In short: Anthropic hired Google DeepMind's John Jumper, a Nobel laureate, days after Google lost a top Gemini leader to OpenAI, underscoring a fierce AI talent war.

What it means for your business: The frontier is genuinely a three-horse race, and leadership keeps trading hands. If you are choosing an AI provider, do not over-anchor on whoever looks slightly ahead this quarter, because the gap is narrow and the talent driving it is mobile.

My take: Headlines about star hires are fun, but the practical lesson is to stay flexible. Build your AI workflows so you can swap the underlying model without a rewrite, and re-evaluate which provider fits your needs a couple of times a year rather than marrying one.

Source: CNBC

🛡️ IT and security: a big government data breach

A Texas agency exposed personal data for more than 3 million people

The Texas Parks and Wildlife Department (TPWD) disclosed a breach at the outside vendor that runs its hunting and fishing license system, exposing personal information for 3,087,721 license holders. The Texas Cyber Command spotted the intrusion and investigated. The good news is that Social Security numbers, dates of birth, and financial details like credit cards were not taken. The bad news is what was: driver's license information, passport numbers, email addresses, phone numbers, and home addresses, which is plenty for criminals to build convincing phishing and impersonation scams. TPWD is offering affected customers a year of free credit monitoring and is urging them to watch for fraud.

This is, once again, a third-party breach. The state agency itself was not hacked; its license vendor was. That pattern, where your data is exposed through a partner you handed it to, is the connective tissue between this story and the Klue breach above.

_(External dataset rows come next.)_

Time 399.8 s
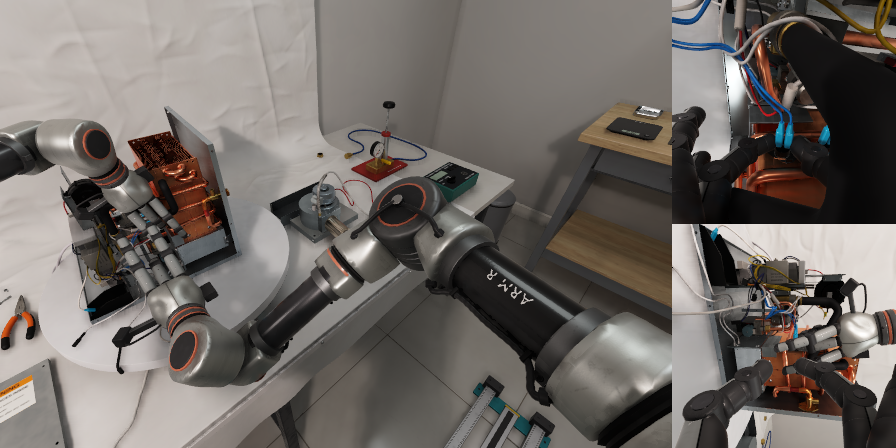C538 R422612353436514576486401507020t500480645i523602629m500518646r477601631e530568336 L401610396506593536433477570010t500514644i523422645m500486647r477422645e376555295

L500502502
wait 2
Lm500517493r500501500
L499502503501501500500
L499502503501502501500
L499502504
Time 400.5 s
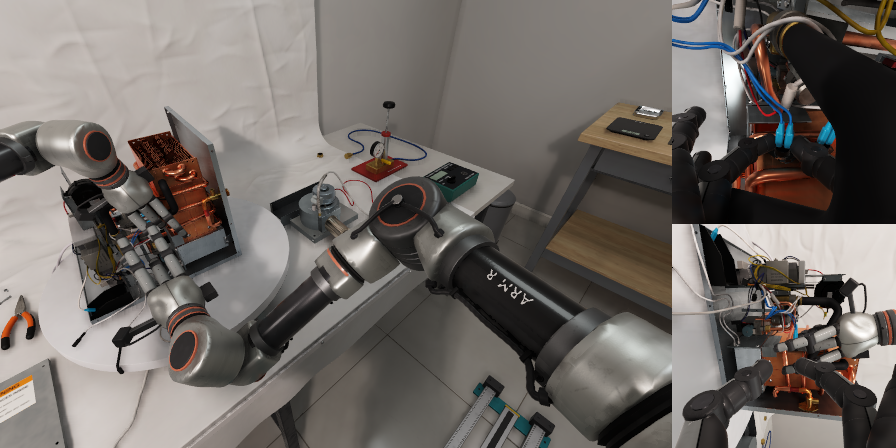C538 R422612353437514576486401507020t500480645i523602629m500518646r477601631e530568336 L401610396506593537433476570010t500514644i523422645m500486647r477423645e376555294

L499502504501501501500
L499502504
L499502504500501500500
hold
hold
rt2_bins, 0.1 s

In short: A breach at a Texas Parks and Wildlife license vendor exposed driver's license and passport data for over 3 million Texans, though no Social Security or financial data was taken.

What it means for your business: If you collect customer data and pass it to a vendor to process, their breach is still your customers' problem and often your reputational problem. Know who holds your data and what they are contractually required to do if they lose it.

My take: When a breach exposes driver's license and passport numbers, the long tail is identity-themed phishing. If you or your staff are among the millions here, expect "official" emails and texts about your license or your data, and treat unexpected requests for information or payment with suspicion no matter how legitimate they look.

Source: BleepingComputer

The bottom line

The thread running through the weekend is third-party risk. Two of today's three stories are breaches that happened to someone else's systems and landed on the victims anyway, whether that is a sales tool plugged into Salesforce or a state agency's license vendor. The practical move is the same in both cases: know who holds your data, kill access you no longer use, and rotate credentials before someone finds the one you forgot. On the AI side, the talent keeps moving, so keep your options open and avoid betting everything on one provider.

That is your AI and IT news for June 22, 2026. See you in the next one.